Water in late rainy season and autumn season are more pure due to its river origin.in other seasons one can use water stored with proper care and purified. In summer water is stickier and in winters it is more healthy.
To purify water different methods are recommended. Keep it in airy place, at height, so that it will gets purified by air, sunrays. Put on a fire, allow it to boil, since ‘Veda’ ages man know that amoeba can pollute water, so purify it, by these methods of boiling. Fast moving rivers, fountains water is considered as pure because water forcefully thrown on stones, again and again to destroys amoeba and small creatures. Putting hot iron balls, and soil ball is also method of purification for the same reason.
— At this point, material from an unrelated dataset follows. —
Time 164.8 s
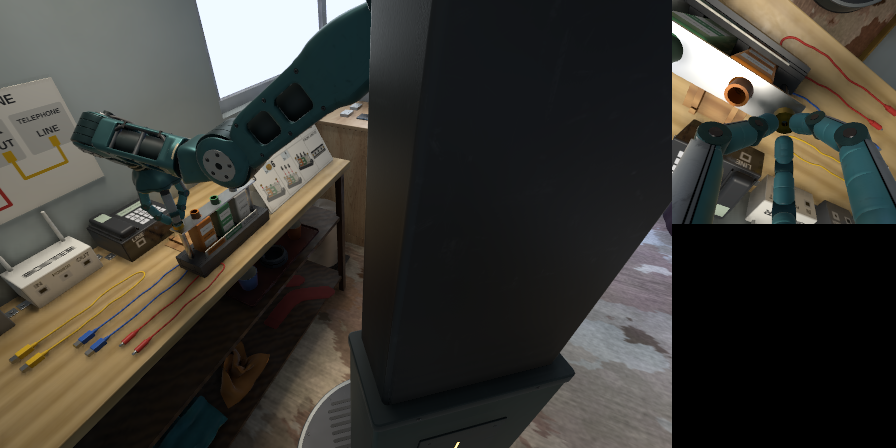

Herb named’Nirmali’-cleaing nut Strchnus potatorum, cleans water, sediments all residue at the bottom of pot.7, 8, 9
After purification some drugs is explained to flavor water, these are clove, vetivir, some spices, cinnamon leaves. Some herbs are recommended to flavor water, they are vetivir-ushir, ,mansi, kachor,kustha, cardamom, clove,kankol, haritaki, sulphur (gandhak), amla, musta, camphor, cinnamon leaves, valla chatushk- pepper, black pepper, spices, saffron, sandalwood, nishottar, nutmeg. Typical method to prepare earthen pot is recommended. Mix mud with bees wax, guggulu, musta, kushtha, vetiver, sandalwood and sugar, then prepare pot, after that put in fire to strengthen it. Metal pots are also good to store water. Gold is healthier in all of them.
Conclusion
Water is life. In Ayurveda, detail description of properties of water, different sources of water, qualities of water depending upon its source, method of purification, storage methods, are explained. Water borne diseases are explained, edema, anemia, skin diseases, asthma, cough, sneezing, pain, abscess, cyst, abnormal growth, three dosha vitiation, are them. Method to purify water are given, some of them are same in today’s era also. Air, fire, sterilization, sedimentation, is method described in our text, which we use today also. Fast moving rivers, big lake water, fountain water, late monsoon water, Autumn rain water is considered as more pure water. Naturally due to air, fire (sun rays), churning with big stones, sterilization and due to vaporization and condensation of sea or river water, disinfects water to make it pure. List of diseases given for particular source of water must be confirmed by chemical analysis, and survey of that particular region. This will be the subject of further study.